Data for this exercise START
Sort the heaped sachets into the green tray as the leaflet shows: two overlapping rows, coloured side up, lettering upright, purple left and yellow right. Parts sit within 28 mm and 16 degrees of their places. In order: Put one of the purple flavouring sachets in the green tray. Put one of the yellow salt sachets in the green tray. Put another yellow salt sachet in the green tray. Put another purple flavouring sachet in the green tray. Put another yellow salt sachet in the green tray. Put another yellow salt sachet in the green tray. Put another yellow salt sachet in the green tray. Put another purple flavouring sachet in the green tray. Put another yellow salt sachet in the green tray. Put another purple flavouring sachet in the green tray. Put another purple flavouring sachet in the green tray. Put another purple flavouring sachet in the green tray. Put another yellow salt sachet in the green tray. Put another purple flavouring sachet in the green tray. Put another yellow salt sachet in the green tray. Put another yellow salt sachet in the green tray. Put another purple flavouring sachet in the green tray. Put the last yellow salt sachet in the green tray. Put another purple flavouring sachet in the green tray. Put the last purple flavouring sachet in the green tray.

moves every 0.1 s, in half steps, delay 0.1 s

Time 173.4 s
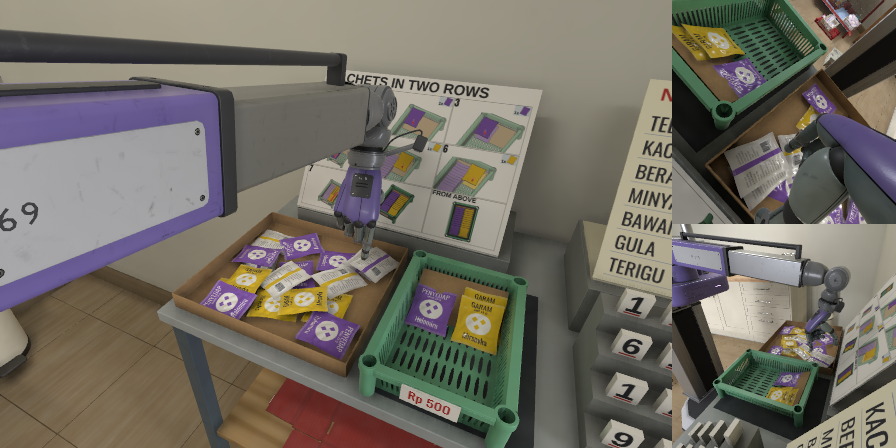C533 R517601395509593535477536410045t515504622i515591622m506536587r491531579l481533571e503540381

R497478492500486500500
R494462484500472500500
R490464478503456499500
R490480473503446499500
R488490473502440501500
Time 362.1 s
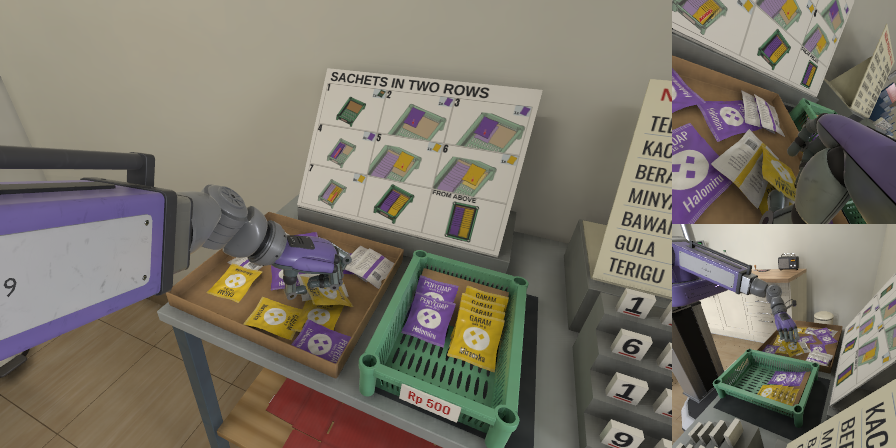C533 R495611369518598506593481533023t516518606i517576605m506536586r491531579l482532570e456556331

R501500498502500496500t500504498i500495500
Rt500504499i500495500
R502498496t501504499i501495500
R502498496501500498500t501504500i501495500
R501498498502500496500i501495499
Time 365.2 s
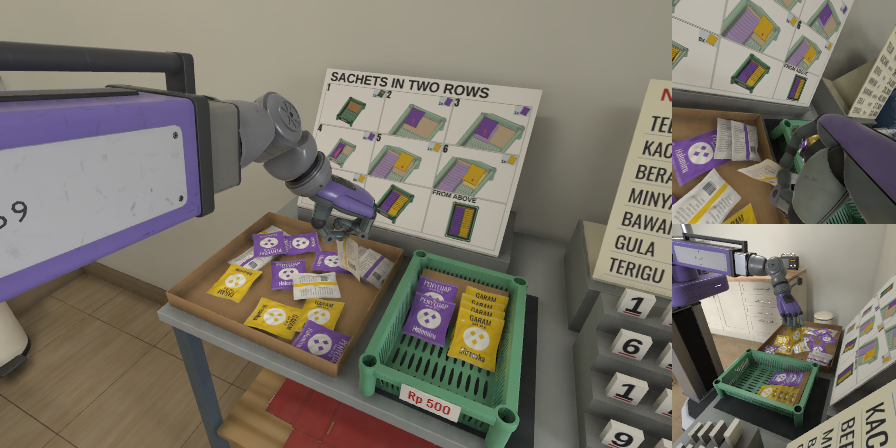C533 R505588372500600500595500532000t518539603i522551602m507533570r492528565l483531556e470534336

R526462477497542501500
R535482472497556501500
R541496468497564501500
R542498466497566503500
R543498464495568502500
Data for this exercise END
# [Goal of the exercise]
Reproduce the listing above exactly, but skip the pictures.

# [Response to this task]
Sort the heaped sachets into the green tray as the leaflet shows: two overlapping rows, coloured side up, lettering upright, purple left and yellow right. Parts sit within 28 mm and 16 degrees of their places. In order: Put one of the purple flavouring sachets in the green tray. Put one of the yellow salt sachets in the green tray. Put another yellow salt sachet in the green tray. Put another purple flavouring sachet in the green tray. Put another yellow salt sachet in the green tray. Put another yellow salt sachet in the green tray. Put another yellow salt sachet in the green tray. Put another purple flavouring sachet in the green tray. Put another yellow salt sachet in the green tray. Put another purple flavouring sachet in the green tray. Put another purple flavouring sachet in the green tray. Put another purple flavouring sachet in the green tray. Put another yellow salt sachet in the green tray. Put another purple flavouring sachet in the green tray. Put another yellow salt sachet in the green tray. Put another yellow salt sachet in the green tray. Put another purple flavouring sachet in the green tray. Put the last yellow salt sachet in the green tray. Put another purple flavouring sachet in the green tray. Put the last purple flavouring sachet in the green tray.

moves every 0.1 s, in half steps, delay 0.1 s

Time 173.4 s
C533 R517601395509593535477536410045t515504622i515591622m506536587r491531579l481533571e503540381

R497478492500486500500
R494462484500472500500
R490464478503456499500
R490480473503446499500
R488490473502440501500
Time 362.1 s
C533 R495611369518598506593481533023t516518606i517576605m506536586r491531579l482532570e456556331

R501500498502500496500t500504498i500495500
Rt500504499i500495500
R502498496t501504499i501495500
R502498496501500498500t501504500i501495500
R501498498502500496500i501495499
Time 365.2 s
C533 R505588372500600500595500532000t518539603i522551602m507533570r492528565l483531556e470534336

R526462477497542501500
R535482472497556501500
R541496468497564501500
R542498466497566503500
R543498464495568502500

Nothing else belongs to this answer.